Reciprocating Engines

CHP System Helps Save Money on High On-peak Electric Rates

Issue 10 and Volume 115.

Alex Daher, Marketing Manager, Commercial Products, Cummins Power Generation

Located on the south shore of Long Island about 60 miles east of New York City, the William Floyd School District has eight school buildings and a student population of around 11,000. Faced with steadily rising on-peak electric rates that were straining operational budgets, the district decided to install a combined heat and power (CHP) system from Cummins Power Generation Inc.

The system supplies on-peak electricity as well as heating and cooling to the three school buildings at its Shirley, N.Y., campus. In the first three years of operation, the CHP system has saved the school district more than $1.2 million.

The buildings on the Shirley campus include an elementary school, a middle school and a high school with a combined 900,000 square feet of space.
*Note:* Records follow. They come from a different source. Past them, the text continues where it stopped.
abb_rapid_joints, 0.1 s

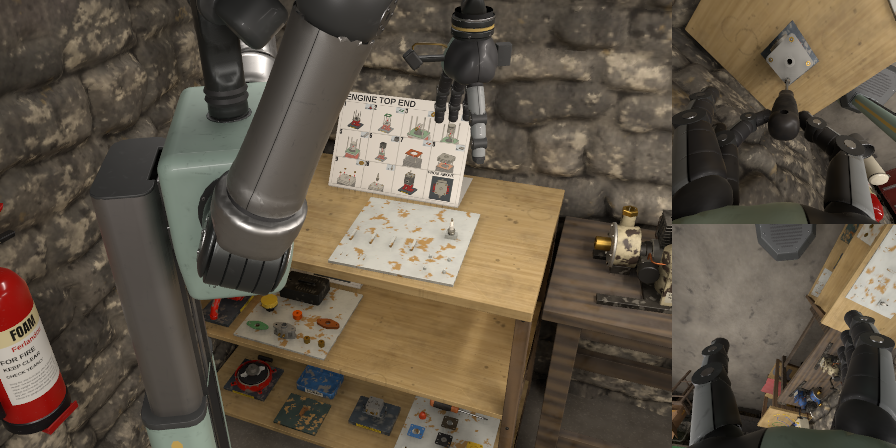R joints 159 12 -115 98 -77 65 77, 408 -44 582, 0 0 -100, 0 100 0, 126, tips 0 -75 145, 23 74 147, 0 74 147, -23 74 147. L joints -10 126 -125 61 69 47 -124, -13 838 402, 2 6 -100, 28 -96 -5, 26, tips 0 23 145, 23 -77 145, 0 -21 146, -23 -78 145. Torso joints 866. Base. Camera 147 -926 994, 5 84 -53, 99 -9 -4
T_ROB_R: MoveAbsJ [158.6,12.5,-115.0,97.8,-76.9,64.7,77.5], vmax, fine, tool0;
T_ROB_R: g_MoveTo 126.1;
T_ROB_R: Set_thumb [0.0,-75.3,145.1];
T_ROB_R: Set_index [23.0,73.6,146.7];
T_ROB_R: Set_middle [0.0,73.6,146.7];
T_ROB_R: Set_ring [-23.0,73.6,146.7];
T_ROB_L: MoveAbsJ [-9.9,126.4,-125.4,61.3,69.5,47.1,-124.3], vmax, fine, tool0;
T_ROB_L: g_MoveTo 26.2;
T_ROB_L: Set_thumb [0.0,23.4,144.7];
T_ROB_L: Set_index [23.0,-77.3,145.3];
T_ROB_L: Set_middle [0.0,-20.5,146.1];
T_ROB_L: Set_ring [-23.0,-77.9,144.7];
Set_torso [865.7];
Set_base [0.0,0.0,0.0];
The schools require about 2 MW of electrical power during the day, space heating during the winter and air conditioning during the summer.

The heart of the cogeneration system is a pair of 1.25 MW gas generator sets from Cummins Power Generation.
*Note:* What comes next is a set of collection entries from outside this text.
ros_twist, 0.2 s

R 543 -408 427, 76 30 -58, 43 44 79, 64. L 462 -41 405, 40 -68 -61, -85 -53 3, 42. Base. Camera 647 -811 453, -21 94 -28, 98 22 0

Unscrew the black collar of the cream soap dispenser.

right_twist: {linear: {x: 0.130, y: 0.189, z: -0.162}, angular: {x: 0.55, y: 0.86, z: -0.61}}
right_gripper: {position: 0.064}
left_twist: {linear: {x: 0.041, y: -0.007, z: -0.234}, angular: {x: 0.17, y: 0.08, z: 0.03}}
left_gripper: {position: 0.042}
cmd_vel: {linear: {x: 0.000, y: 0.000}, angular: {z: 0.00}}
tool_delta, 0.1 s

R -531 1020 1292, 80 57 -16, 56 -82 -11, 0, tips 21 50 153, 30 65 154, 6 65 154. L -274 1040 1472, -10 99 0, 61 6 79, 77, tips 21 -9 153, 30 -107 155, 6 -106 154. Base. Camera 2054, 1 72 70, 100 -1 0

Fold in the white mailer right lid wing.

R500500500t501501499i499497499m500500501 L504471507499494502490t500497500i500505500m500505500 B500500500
In addition to cost savings for the district, the cogeneration system provides students with an ongoing lesson about energy efficiency, conservation and reduction of greenhouse gas emissions.

The CHP system consists of two PowerCommand 1.25 MW reciprocating engine generators with a total generating capacity of 2.5 MW. The generator sets feature the Cummins QSV91G lean-burn natural gas engine. The 91 liter engine has a high exhaust temperature in relation to the amount of electricity produced, making it ideal for CHP applications with large heating or cooling loads. In addition, the engine is one of the cleanest gas generating sets available and by displacing power generated by coal-fired power plants, it helps reduce the production of greenhouse gas emissions.

“We operate the CHP system from 10 a.m. to 10 p.m. daily, which corresponds to the utility’s peak usage times,” said Herb Hodge, plant facilities administrator for the William Floyd School District. “In the winter months, the waste heat from the generator engines is used to supplement the hydronic heating system for the 220,000-square-foot middle school. This allows us to shut down the large oil-fired boilers that normally provide heat to that building.”

In the summer months, the system provides all of the electric power for the three schools on the campus when it is running. The waste heat is used to supply a high percentage of the air-conditioning load during the summer. The CHP system produces about 400 tons of chilled water a day that power a 200-ton absorption chiller system in the high school building.

Selling excess capacity generates more income. In addition to the 2.5 MW of generating capacity with the CHP system, the system also includes a 1.25 MW diesel standby generator from Cummins Power Generation. “With the standby generator available, this gave us some excess capacity,” said Hodge. “Working with an energy consultant, we started selling our excess generating capacity to the grid. By contracting to provide that capacity on an as-needed basis, we are paid about $10,000 per month,” he says. The system also provides the students of the district with an ongoing lesson about energy efficiency, conservation and reduction of greenhouse gas emissions. And the money the school district saves helps provide students a better education.